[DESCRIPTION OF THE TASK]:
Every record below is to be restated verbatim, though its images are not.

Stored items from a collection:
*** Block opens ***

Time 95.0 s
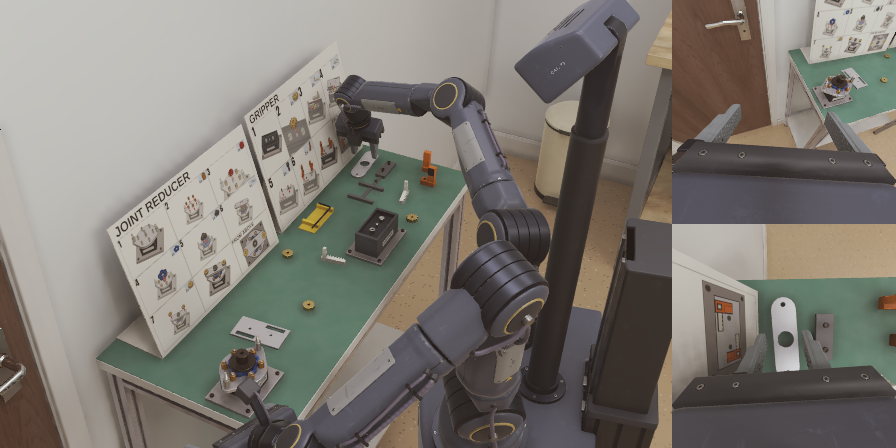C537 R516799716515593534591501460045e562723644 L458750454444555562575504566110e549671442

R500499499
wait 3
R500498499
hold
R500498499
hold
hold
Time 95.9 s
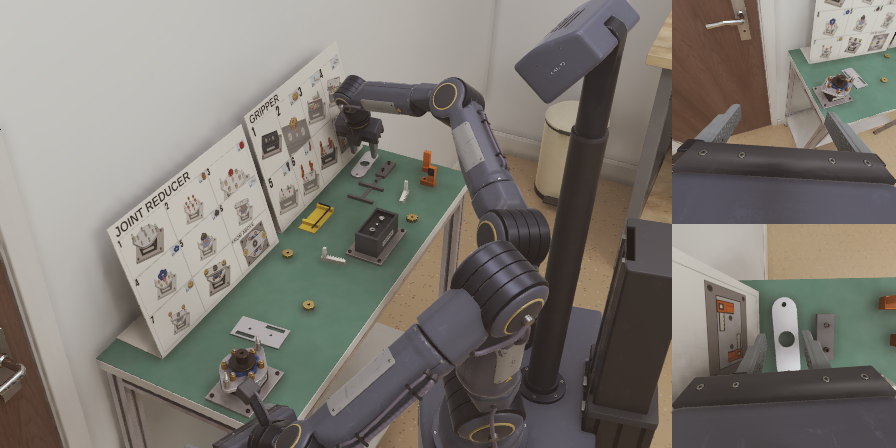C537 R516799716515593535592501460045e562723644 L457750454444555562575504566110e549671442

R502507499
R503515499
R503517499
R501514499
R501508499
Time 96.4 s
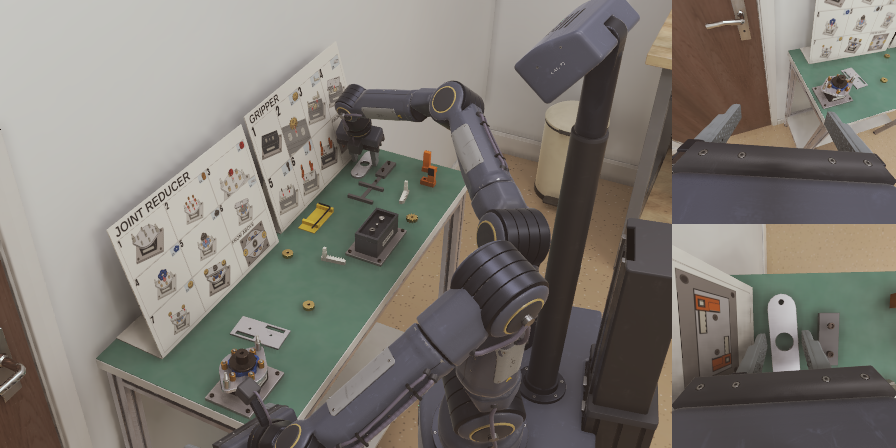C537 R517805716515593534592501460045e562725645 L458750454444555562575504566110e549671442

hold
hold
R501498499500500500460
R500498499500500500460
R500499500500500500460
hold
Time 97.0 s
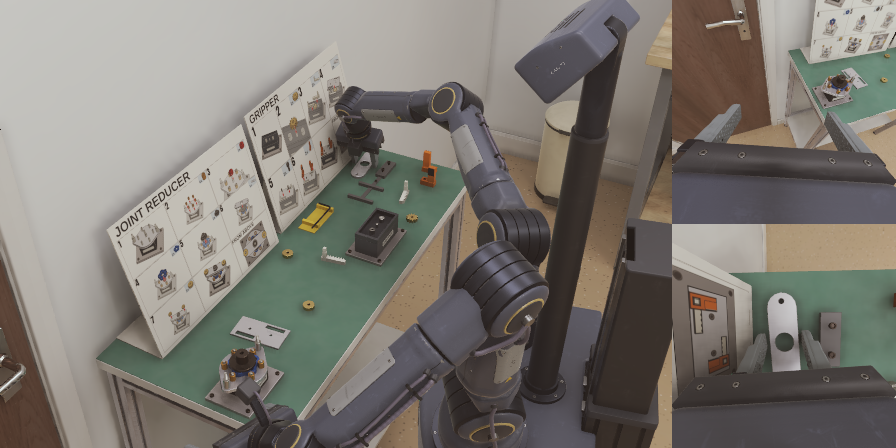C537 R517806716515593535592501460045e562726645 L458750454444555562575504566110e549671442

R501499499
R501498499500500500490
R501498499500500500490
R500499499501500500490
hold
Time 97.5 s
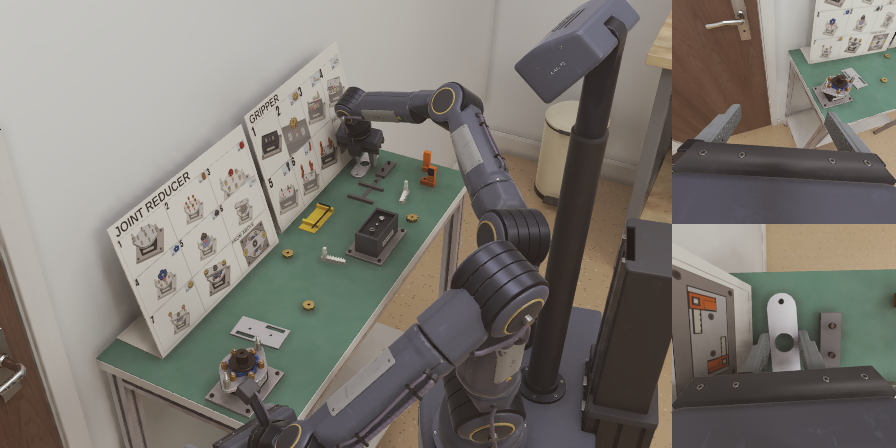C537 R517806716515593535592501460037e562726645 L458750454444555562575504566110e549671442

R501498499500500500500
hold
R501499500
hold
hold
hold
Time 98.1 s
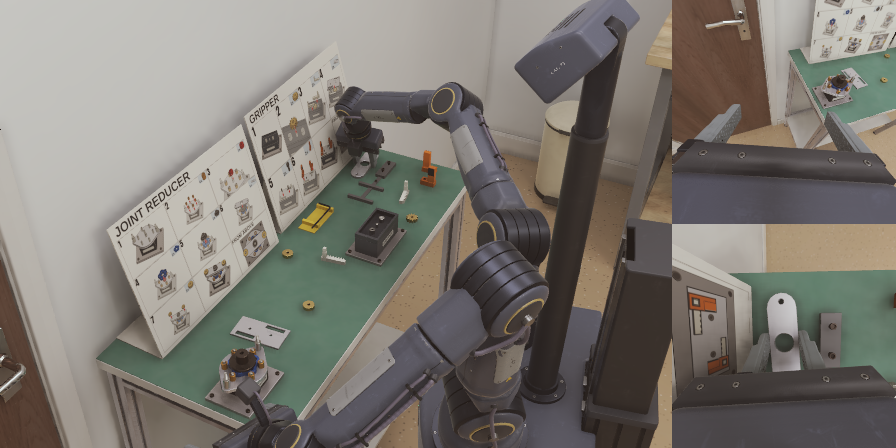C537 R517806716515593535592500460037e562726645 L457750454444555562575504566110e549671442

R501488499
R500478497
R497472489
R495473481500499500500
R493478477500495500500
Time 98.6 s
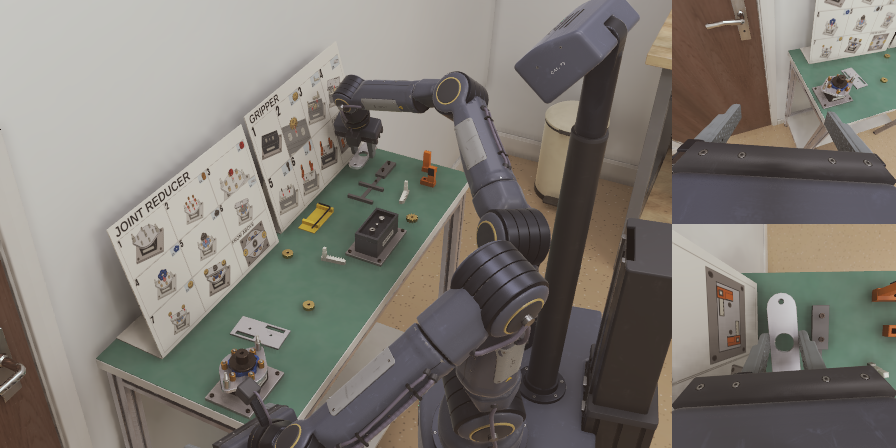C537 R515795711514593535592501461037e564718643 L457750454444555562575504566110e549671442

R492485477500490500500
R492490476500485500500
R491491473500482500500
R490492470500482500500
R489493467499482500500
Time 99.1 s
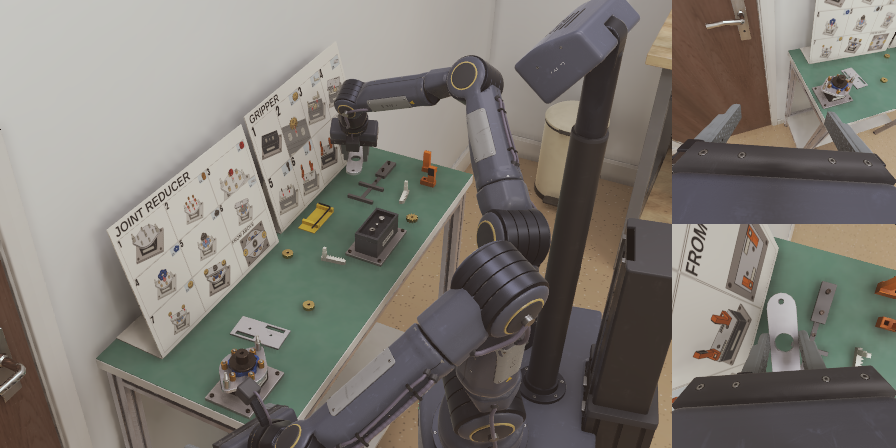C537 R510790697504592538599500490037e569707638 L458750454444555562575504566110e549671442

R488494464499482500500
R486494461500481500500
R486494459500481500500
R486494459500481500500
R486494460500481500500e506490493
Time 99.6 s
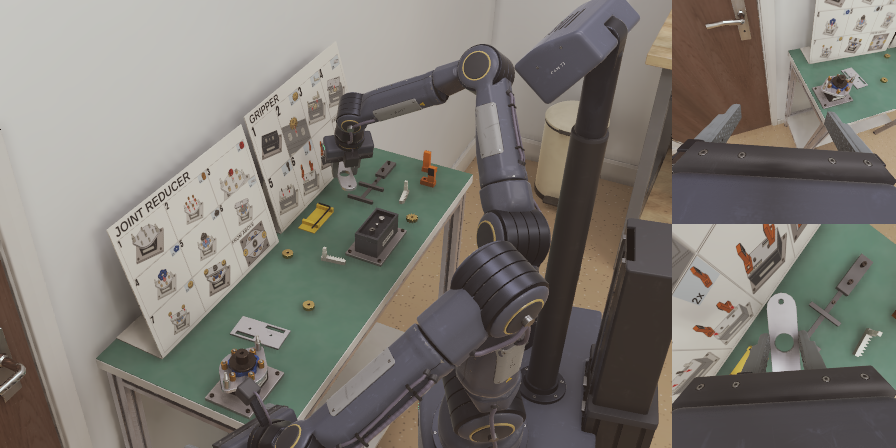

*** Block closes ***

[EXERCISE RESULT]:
Time 95.0 s
C537 R516799716515593534591501460045e562723644 L458750454444555562575504566110e549671442

R500499499
wait 3
R500498499
hold
R500498499
hold
hold
Time 95.9 s
C537 R516799716515593535592501460045e562723644 L457750454444555562575504566110e549671442

R502507499
R503515499
R503517499
R501514499
R501508499
Time 96.4 s
C537 R517805716515593534592501460045e562725645 L458750454444555562575504566110e549671442

hold
hold
R501498499500500500460
R500498499500500500460
R500499500500500500460
hold
Time 97.0 s
C537 R517806716515593535592501460045e562726645 L458750454444555562575504566110e549671442

R501499499
R501498499500500500490
R501498499500500500490
R500499499501500500490
hold
Time 97.5 s
C537 R517806716515593535592501460037e562726645 L458750454444555562575504566110e549671442

R501498499500500500500
hold
R501499500
hold
hold
hold
Time 98.1 s
C537 R517806716515593535592500460037e562726645 L457750454444555562575504566110e549671442

R501488499
R500478497
R497472489
R495473481500499500500
R493478477500495500500
Time 98.6 s
C537 R515795711514593535592501461037e564718643 L457750454444555562575504566110e549671442

R492485477500490500500
R492490476500485500500
R491491473500482500500
R490492470500482500500
R489493467499482500500
Time 99.1 s
C537 R510790697504592538599500490037e569707638 L458750454444555562575504566110e549671442

R488494464499482500500
R486494461500481500500
R486494459500481500500
R486494459500481500500
R486494460500481500500e506490493
Time 99.6 s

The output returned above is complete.